O dia se desenrolava e o gato branco, recém chegado na nova casa, miava insistentemente para o relógio do rei que lhe dava o nome. Elvis, o relógio de parede, ficava no meu quarto, logo por cima da vastidão de minha cama. Tic-taqueava como presente de uma querida amiga. Achei engraçado o gato miando pro chará. Logo catei o bichinho pelo braço e o afastei do quarto para que não atrapalhasse minha leitura. Passados dois segundos, Elvis voltou a plenos pulmões. Subiu na cabeceira da cama, vidrado no relógio. Ri-me, perguntei-lhe o motivo daquilo, ele nem me olhou. Renovei a tentativa de removê-lo, que ele logo tratou de fazer falhar. Não parava de miar, alto, concentrado, como que preso por um fio invisível. Estranhei, finalmente. Larguei mão, acabei por me mudar de cômodo e deixei os Elvis na companhia um do outro. Fui dormir depois da meia noite.
Acordei, saí do quarto, encontrei minha mãe tomando café e lendo jornal. Ela logo me veio: filha, sabe o porquê de o Elvis estar miando pro teu relógio daquele jeito ontem? Porque, eu quis saber. Era aniversário de morte do rei. Meu gato nunca mais miou praquele relógio.

O que não cabe mais

Fazia alguns dias de noite que o Sol não ousava interromper para reluzir a neve. Nesses dias em que o mundo era inacessível, o lá fora respirava para dentro como um animal fadigado do tempo. O rapaz fragilmente magro que ali se habitava só movimentava seu corpo até onde seus próprios limites o encorajavam; o ar já não mais pertencia ao ambiente. Era sábado, possivelmente quarta-feira, não conseguia decidir-se. Seus poucos fios brancos - oriundos de trauma, não de velhice - pendiam por cima de seus olhos pesados. Há seis meses aquela casa lhe reservava seus cômodos confortavelmente fugidios. Num efeito reverso, pela primeira vez o conforto produzia um crescente incômodo quase com tom de conformismo.
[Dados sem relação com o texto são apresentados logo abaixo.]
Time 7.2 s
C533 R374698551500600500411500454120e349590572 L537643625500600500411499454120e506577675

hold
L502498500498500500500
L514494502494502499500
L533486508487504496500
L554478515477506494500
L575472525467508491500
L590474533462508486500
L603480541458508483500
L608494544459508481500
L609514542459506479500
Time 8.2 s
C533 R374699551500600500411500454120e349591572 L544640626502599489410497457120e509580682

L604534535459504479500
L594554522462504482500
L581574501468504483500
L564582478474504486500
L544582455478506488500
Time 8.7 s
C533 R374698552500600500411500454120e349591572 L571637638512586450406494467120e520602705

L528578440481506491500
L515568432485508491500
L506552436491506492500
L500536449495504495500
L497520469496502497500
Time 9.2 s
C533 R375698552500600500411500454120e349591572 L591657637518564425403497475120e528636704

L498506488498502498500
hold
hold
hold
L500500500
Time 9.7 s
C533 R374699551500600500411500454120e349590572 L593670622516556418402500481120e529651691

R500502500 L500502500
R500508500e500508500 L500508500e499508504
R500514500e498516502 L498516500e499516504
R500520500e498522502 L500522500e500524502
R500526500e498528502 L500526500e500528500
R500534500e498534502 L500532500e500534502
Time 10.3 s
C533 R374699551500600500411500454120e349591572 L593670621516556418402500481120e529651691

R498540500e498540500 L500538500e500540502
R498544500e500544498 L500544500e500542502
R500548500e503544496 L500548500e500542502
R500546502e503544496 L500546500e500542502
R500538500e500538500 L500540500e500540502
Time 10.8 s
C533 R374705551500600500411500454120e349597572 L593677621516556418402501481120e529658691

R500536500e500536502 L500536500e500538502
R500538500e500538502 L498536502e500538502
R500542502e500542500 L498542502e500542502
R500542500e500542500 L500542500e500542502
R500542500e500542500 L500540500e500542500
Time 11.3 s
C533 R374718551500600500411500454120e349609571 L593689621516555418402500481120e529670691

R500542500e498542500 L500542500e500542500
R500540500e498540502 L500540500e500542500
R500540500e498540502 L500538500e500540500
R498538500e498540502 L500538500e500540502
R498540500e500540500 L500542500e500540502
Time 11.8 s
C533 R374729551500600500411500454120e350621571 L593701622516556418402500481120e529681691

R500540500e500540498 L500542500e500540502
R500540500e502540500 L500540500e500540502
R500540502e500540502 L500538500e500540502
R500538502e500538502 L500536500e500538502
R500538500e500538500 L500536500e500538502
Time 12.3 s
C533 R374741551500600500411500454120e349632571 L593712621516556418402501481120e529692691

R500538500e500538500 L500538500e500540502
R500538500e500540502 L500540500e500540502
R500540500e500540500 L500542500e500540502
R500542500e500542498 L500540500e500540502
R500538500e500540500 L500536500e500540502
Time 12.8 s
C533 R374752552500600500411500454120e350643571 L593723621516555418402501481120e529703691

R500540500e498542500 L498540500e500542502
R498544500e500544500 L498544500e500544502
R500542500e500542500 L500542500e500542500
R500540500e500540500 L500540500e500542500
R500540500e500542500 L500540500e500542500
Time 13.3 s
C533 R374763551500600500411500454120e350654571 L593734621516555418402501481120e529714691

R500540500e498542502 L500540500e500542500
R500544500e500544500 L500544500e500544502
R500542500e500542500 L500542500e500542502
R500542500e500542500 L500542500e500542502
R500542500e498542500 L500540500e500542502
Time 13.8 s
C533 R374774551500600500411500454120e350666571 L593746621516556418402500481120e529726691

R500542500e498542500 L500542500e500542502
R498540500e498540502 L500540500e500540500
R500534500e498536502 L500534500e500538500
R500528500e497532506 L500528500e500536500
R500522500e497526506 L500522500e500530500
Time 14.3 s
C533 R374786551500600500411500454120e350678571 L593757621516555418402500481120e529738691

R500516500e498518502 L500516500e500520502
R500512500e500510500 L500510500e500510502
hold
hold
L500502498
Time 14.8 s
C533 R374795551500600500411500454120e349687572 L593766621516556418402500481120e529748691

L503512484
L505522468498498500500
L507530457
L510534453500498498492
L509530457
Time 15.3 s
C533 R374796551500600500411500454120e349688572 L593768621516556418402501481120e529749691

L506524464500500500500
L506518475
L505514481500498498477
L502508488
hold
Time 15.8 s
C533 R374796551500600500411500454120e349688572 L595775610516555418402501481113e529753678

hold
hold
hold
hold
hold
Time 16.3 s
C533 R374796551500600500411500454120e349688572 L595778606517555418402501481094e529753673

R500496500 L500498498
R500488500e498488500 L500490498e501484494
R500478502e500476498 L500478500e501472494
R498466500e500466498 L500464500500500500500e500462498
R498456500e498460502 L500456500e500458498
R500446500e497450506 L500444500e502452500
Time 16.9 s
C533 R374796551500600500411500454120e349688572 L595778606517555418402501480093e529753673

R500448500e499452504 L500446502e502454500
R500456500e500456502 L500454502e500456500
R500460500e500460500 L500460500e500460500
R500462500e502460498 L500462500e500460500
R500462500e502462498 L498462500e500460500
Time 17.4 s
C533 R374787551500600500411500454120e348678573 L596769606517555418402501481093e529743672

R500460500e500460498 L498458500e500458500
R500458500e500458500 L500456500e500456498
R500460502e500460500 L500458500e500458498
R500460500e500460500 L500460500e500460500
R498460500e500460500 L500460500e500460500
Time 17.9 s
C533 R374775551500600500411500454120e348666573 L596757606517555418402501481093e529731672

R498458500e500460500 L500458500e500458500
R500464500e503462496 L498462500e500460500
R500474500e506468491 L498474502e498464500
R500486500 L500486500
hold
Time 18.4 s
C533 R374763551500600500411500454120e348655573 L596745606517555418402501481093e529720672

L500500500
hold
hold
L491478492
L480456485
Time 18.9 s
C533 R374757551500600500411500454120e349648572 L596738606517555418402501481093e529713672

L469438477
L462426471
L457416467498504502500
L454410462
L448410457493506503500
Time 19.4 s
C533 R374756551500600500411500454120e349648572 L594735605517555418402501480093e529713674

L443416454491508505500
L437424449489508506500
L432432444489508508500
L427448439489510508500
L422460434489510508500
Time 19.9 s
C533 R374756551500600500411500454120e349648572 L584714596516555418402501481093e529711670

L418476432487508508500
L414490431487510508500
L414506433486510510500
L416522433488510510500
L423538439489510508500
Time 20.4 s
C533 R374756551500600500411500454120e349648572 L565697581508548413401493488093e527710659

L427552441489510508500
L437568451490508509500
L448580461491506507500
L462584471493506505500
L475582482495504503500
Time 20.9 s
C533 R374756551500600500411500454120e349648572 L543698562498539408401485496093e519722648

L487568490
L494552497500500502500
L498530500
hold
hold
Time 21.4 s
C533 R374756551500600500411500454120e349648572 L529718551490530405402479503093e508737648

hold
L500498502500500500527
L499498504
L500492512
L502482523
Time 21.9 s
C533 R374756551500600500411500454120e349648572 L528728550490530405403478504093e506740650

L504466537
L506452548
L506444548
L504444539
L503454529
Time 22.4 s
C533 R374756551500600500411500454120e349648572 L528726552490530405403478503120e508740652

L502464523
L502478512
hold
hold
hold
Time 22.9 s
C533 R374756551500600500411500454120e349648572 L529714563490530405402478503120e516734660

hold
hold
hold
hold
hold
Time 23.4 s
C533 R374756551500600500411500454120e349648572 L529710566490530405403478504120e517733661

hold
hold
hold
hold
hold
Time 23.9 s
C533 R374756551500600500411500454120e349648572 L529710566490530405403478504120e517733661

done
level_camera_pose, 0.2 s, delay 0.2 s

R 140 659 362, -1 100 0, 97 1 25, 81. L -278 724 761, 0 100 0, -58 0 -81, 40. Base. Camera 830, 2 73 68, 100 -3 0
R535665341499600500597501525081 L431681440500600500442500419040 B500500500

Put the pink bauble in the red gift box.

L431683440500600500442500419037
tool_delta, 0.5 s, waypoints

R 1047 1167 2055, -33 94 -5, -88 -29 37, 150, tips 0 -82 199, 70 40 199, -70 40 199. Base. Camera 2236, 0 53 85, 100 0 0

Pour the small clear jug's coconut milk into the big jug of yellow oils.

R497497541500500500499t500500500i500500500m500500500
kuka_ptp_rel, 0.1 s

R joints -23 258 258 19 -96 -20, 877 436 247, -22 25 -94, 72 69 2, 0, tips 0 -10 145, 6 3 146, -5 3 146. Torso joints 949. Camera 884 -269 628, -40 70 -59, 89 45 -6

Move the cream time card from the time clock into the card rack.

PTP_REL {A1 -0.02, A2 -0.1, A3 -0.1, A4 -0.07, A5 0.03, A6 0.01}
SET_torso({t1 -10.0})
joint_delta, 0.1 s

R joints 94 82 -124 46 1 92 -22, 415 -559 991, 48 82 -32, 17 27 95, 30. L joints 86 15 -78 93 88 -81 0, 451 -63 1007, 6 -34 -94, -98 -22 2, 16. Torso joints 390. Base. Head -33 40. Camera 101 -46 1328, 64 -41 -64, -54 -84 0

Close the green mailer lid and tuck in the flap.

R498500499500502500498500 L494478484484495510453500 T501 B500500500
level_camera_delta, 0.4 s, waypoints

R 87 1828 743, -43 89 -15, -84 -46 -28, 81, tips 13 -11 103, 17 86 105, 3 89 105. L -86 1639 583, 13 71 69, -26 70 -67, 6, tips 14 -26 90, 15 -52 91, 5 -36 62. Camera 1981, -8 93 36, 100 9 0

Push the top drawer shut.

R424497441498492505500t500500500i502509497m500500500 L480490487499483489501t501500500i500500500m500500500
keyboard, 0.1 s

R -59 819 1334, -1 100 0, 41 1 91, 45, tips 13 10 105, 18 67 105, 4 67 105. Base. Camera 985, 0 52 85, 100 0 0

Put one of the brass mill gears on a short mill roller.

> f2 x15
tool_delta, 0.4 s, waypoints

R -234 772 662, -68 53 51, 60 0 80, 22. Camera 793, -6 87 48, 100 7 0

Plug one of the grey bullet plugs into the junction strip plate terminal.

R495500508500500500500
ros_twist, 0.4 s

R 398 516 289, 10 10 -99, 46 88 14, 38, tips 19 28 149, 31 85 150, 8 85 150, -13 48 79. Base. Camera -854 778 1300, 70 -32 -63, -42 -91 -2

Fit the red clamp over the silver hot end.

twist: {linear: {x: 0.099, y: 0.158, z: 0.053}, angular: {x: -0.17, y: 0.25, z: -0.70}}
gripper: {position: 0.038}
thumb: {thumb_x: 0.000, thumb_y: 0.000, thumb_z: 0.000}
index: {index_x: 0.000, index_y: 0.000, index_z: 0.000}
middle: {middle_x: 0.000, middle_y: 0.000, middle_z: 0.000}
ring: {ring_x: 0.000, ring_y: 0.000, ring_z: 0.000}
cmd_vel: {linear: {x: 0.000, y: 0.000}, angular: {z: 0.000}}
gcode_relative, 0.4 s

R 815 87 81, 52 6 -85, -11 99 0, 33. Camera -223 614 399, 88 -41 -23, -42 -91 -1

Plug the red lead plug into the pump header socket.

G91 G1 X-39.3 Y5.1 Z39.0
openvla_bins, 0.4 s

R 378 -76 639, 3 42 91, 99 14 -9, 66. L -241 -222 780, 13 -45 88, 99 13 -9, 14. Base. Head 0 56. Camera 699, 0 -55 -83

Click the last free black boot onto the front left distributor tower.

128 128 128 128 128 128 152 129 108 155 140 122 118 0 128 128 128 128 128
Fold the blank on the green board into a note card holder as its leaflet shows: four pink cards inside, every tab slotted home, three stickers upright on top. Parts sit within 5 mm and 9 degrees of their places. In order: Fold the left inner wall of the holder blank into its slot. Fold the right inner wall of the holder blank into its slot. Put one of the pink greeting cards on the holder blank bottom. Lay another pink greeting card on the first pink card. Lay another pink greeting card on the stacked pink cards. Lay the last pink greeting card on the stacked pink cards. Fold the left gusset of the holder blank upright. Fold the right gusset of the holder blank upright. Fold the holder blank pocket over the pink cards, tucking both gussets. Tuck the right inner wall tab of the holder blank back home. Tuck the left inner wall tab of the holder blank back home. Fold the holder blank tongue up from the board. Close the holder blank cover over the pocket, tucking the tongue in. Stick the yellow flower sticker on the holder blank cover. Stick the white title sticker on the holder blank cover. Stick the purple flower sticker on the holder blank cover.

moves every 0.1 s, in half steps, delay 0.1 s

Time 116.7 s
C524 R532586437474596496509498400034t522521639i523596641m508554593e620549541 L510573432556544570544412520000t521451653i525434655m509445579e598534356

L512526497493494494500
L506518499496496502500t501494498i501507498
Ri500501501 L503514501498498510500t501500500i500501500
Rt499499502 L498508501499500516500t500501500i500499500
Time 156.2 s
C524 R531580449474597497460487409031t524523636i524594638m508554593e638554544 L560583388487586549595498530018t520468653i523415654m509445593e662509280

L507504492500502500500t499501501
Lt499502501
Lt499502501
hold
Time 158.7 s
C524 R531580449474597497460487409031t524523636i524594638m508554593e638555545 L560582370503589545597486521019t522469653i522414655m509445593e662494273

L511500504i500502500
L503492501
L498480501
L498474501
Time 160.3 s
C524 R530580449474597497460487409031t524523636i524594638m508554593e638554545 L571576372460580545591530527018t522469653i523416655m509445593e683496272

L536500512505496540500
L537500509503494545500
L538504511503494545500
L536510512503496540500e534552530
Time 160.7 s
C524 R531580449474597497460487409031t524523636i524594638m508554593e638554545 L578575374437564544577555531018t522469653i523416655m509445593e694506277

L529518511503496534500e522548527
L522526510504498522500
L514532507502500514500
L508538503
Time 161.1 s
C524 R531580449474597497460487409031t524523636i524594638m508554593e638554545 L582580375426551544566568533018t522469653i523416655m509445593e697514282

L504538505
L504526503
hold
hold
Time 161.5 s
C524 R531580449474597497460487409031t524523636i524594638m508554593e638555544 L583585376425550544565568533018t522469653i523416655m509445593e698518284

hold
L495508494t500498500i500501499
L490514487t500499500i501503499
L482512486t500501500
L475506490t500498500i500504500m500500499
O limiar entre dormir e acordar estava fosco, ambos o sonho e a realidade eram como olhos fechados, como vozes emudecidas. Caminhava pelo chão frio sem perceber-lhe a frieza para comprovar a fuga covarde de todos os sentidos. Suas meias lhe saiam dos pés de propósito, movidas por uma entidade zombeteira. Os móveis o atravessavam com a mesma facilidade com a qual atravessariam o vazio. O rapaz já não tinha vontades. Sentia-se como um espectro invisível de algo que um dia existiu, mas que não mais relaciona manifestações vitais à própria vida. Quando tentava escrever, seus dedos cochichavam lentamente: não cabemos mais em suas mãos. Os horizontes das janelas eram as cortinas, e o além-mar os quadros envelhecidos na parede. Alguma coisa comprimia a existência contra sua própria pele. A fragilidade do rapaz estava prestes a romper com o que lhe impedia de ser lodo, romper com o que a separava dos bichos da terra. Os estalidos da escada estavam obrigando-o a transpor suas veias em carnes, suas carnes em ossos, seus ossos em pó. Seu corpo se arrastava para o fim do corredor. Precisava ir de encontro com o mundo bruto e não-lapidado que o excluía. Tropeçou. Escorregou em si mesmo. Rolou pela escada, que o engoliu e cuspiu seu esqueleto amarelado. A vergonha encardida do rapaz magro foi o que restou do confinamento de um homem.